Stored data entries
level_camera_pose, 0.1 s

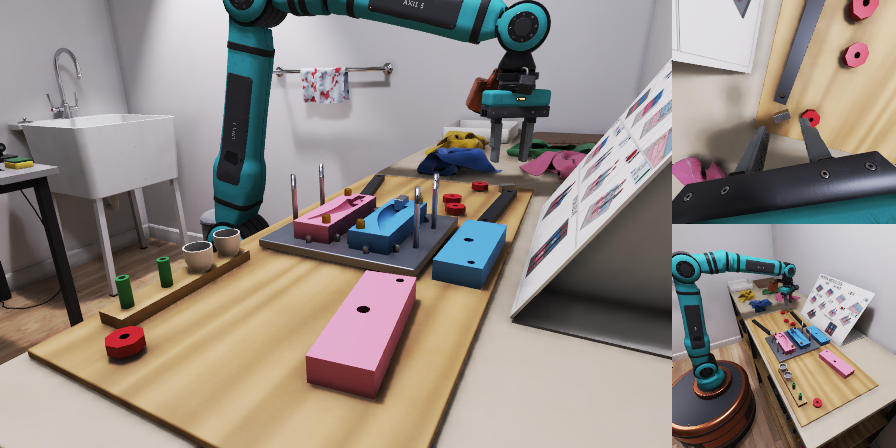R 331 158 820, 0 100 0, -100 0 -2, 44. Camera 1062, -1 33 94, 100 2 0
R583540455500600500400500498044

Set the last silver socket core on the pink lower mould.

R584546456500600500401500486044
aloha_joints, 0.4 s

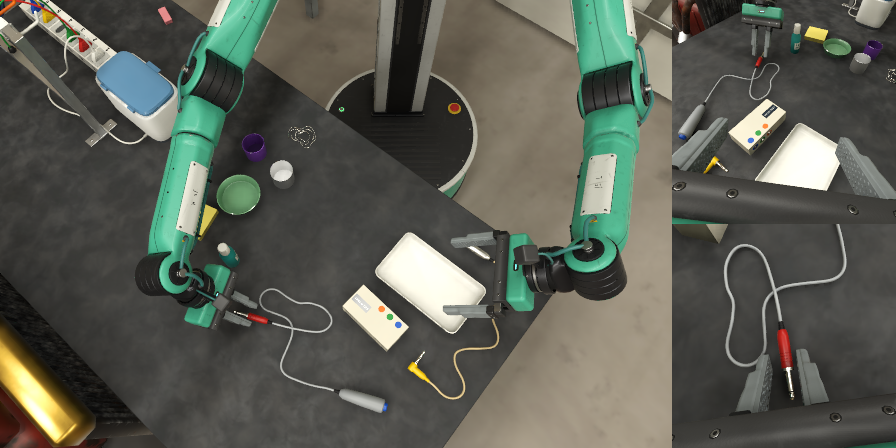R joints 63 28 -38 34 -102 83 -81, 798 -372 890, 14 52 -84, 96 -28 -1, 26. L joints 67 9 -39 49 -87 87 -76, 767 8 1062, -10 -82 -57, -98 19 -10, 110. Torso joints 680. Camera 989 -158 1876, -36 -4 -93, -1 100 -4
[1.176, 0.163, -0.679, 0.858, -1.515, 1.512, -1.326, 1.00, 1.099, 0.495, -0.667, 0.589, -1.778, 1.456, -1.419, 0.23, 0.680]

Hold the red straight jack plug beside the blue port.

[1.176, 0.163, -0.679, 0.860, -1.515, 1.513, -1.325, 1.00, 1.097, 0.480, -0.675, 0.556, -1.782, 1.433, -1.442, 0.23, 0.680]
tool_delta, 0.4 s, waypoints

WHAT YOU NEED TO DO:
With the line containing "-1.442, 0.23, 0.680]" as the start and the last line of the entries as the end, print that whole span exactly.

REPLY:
[1.176, 0.163, -0.679, 0.860, -1.515, 1.513, -1.325, 1.00, 1.097, 0.480, -0.675, 0.556, -1.782, 1.433, -1.442, 0.23, 0.680]
tool_delta, 0.4 s, waypoints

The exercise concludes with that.